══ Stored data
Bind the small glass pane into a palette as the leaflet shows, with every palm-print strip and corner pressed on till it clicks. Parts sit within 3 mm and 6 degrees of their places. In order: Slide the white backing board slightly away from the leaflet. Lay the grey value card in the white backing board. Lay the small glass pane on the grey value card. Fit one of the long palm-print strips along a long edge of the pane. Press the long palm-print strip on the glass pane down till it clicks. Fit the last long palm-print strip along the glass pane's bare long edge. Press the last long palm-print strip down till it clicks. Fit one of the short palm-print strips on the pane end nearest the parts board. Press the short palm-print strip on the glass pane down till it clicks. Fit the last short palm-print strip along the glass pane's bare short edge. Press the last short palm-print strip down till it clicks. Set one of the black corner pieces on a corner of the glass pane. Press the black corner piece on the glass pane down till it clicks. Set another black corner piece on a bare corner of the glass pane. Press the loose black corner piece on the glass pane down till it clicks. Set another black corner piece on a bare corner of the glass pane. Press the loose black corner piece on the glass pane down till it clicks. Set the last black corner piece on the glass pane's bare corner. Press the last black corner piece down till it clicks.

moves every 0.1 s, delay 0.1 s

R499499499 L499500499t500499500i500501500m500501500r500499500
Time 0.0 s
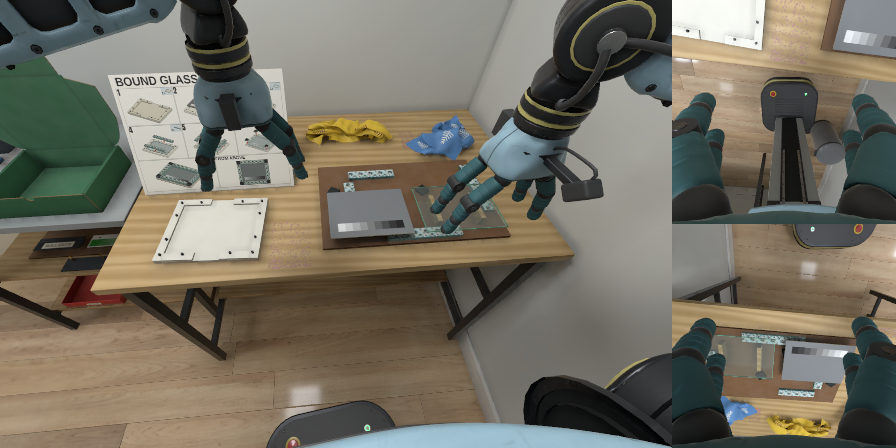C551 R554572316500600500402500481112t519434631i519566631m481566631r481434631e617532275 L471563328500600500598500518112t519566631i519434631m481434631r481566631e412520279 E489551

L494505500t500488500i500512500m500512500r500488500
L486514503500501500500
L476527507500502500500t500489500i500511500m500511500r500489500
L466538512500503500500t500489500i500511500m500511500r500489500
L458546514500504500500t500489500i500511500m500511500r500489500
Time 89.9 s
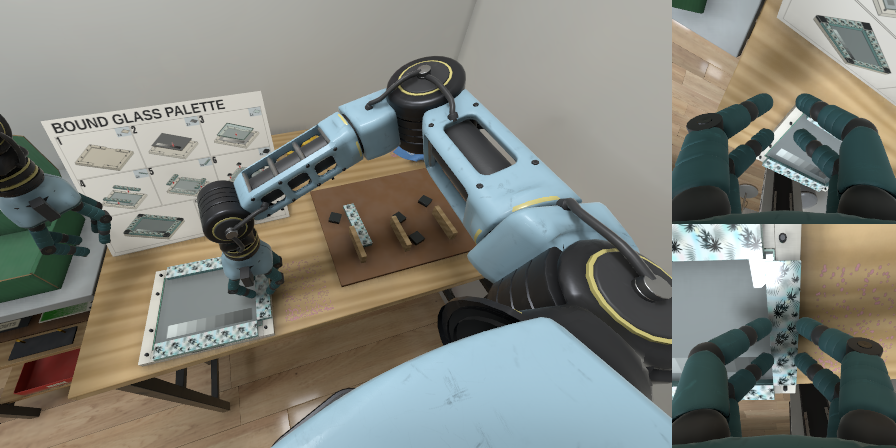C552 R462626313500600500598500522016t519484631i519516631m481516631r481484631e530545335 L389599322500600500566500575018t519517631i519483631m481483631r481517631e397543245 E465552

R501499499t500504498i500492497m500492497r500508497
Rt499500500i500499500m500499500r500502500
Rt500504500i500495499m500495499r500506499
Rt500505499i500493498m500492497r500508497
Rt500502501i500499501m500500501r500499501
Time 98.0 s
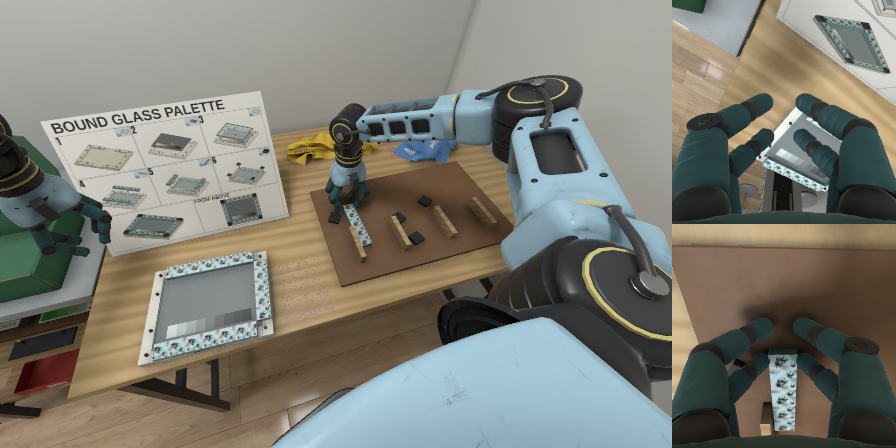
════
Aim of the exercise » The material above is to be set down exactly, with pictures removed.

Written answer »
Bind the small glass pane into a palette as the leaflet shows, with every palm-print strip and corner pressed on till it clicks. Parts sit within 3 mm and 6 degrees of their places. In order: Slide the white backing board slightly away from the leaflet. Lay the grey value card in the white backing board. Lay the small glass pane on the grey value card. Fit one of the long palm-print strips along a long edge of the pane. Press the long palm-print strip on the glass pane down till it clicks. Fit the last long palm-print strip along the glass pane's bare long edge. Press the last long palm-print strip down till it clicks. Fit one of the short palm-print strips on the pane end nearest the parts board. Press the short palm-print strip on the glass pane down till it clicks. Fit the last short palm-print strip along the glass pane's bare short edge. Press the last short palm-print strip down till it clicks. Set one of the black corner pieces on a corner of the glass pane. Press the black corner piece on the glass pane down till it clicks. Set another black corner piece on a bare corner of the glass pane. Press the loose black corner piece on the glass pane down till it clicks. Set another black corner piece on a bare corner of the glass pane. Press the loose black corner piece on the glass pane down till it clicks. Set the last black corner piece on the glass pane's bare corner. Press the last black corner piece down till it clicks.

moves every 0.1 s, delay 0.1 s

R499499499 L499500499t500499500i500501500m500501500r500499500
Time 0.0 s
C551 R554572316500600500402500481112t519434631i519566631m481566631r481434631e617532275 L471563328500600500598500518112t519566631i519434631m481434631r481566631e412520279 E489551

L494505500t500488500i500512500m500512500r500488500
L486514503500501500500
L476527507500502500500t500489500i500511500m500511500r500489500
L466538512500503500500t500489500i500511500m500511500r500489500
L458546514500504500500t500489500i500511500m500511500r500489500
Time 89.9 s
C552 R462626313500600500598500522016t519484631i519516631m481516631r481484631e530545335 L389599322500600500566500575018t519517631i519483631m481483631r481517631e397543245 E465552

R501499499t500504498i500492497m500492497r500508497
Rt499500500i500499500m500499500r500502500
Rt500504500i500495499m500495499r500506499
Rt500505499i500493498m500492497r500508497
Rt500502501i500499501m500500501r500499501
Time 98.0 s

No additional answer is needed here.